This synt file specifies that the input image will be subdivided into 20 rows and 20 columns, this creates 400-pixel locations which would eventually require 400 audio files (named 0–399.wav). The name parameter determines the directory in which the sound files will be found and/or created to. A ‘hrtf’ value of 1 specifies that these 400 audio files will be created from a smaller subset of stereo sounds that are located in a ‘hrtf’ subfolder (e.g. Puretones/hrtf/). Here the user places audio files equal to the number of rows (i.e. 20, named 1–20.wav), and that the algorithm will create new audio files that are spatialised across all column positions. The ‘hrtf_angle’ parameter specifies that an angle of 60 degrees (centred on the forward position) should separate the leftmost and rightmost sounds. This HRTF-preprocessing assumes an equal angle between each column, so a 60° angle divided by 20 column positions results in each column being 3° spatially separated in azimuth. These new HRTF-spatialised audio files end up being outputted to the main folder using the SoundSight’s naming convention, so that the sound engine can immediately use them in operation. It is also possible to fill out the entire array from just a single audio file. Here a file named 0.wav in the /hrtf/ folder can be pitch-shifted into a variety of new audio files (e.g. 1.wav, 2.wav), in the /hrtf/ folder, which can then have HRTF processing applied to fill out the entire array.

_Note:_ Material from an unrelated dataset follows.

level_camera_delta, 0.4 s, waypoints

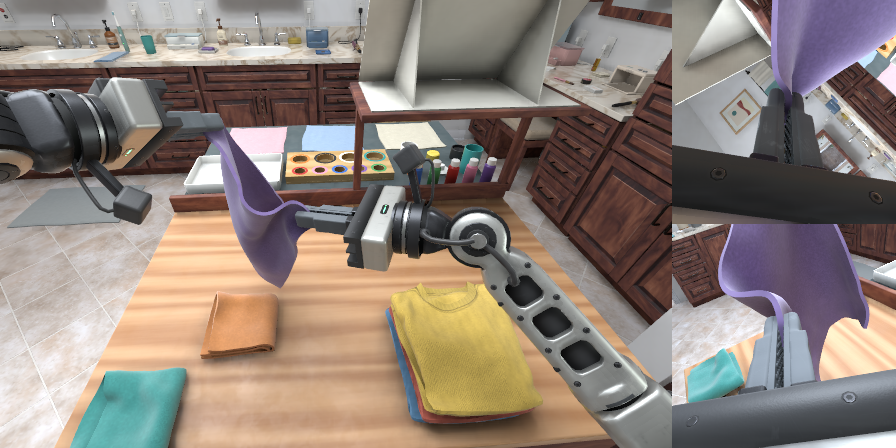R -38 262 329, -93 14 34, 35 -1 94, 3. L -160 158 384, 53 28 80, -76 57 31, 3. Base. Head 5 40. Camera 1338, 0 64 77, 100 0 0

While all parameter settings can be set in the synt file (e.g. heartbeat interval, timing onsets), users can also manually adjust them during use and save these values to the synt file. These can be used by researchers to create a desired setup, share the same mode across multiple devices, or simply restrict users to a particular set up. A full documentation of the synt file can be found as supplementary material.

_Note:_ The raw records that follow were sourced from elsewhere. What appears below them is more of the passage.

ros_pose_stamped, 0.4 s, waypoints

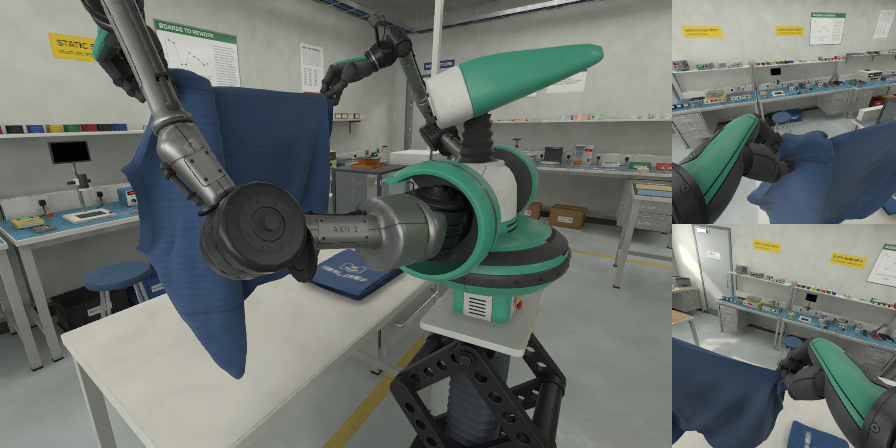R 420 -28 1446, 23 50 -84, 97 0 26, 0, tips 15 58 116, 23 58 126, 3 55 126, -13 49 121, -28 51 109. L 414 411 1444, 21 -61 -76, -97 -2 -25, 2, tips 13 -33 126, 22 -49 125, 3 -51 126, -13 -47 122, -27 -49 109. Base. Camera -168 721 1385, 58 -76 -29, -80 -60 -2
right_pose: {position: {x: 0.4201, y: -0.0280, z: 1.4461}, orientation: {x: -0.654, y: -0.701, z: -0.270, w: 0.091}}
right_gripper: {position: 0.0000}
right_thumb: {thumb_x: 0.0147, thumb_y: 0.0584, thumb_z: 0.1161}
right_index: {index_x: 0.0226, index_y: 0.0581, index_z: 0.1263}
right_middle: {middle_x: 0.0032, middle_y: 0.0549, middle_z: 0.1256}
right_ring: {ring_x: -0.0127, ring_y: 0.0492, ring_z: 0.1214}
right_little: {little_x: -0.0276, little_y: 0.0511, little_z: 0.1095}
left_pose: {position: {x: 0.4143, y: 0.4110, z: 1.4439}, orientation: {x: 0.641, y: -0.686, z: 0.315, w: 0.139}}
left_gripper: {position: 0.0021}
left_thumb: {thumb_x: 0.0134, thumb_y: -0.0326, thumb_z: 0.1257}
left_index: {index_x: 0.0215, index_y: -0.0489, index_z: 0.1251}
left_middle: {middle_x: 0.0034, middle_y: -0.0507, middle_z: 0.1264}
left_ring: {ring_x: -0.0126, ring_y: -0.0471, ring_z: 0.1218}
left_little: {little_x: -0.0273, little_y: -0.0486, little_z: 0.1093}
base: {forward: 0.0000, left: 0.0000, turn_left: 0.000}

Visually-impaired users and creators have the ability to set up their own modes in a variety of ways. If a user wishes to create a mode from scratch, the synt file is editable as a text-file, the user can upload the relevant synt file and folder containing the constituent audio files via iTunes, or they can modify and save changes to the synt file during use. Users and creators have the ability to edit both their modes and those of others, so that they can be modified to meet their specific preferences. In the future, it may be possible to further streamline this through an automated stage-by-stage guide to assist users through the creation process.

2.7 Gestural controls

Almost all of the stated options and parameters can be assigned to standard gestural controls (e.g. swiping, pinching, tapping), where users can precisely tune values during device operation. There is also the option of visual or verbal feedback on the newly assigned parameter values. This is useful, both for blind users understanding how changing various values changes sonification, but also for experimenters who can map multiple features simultaneously to quickly evaluate options. Novice users are likely best limited to a carefully-selected subset of key options (e.g. swiping to control depth range) in order to keep the best possible practical user experience, or alternatively, having gestural controls disabled in order to avoid accidental changes in sonification during device use.

In summary, the SoundSight is a highly flexible mobile app-based sensory substitution device that can sonify, without perceptible lag, data from different input sources (RGB, depth and thermal cameras). In the final two sections, we explore feedback from visually-impaired users for the SoundSight and discuss potential usage scenarios in the future across multiple fields.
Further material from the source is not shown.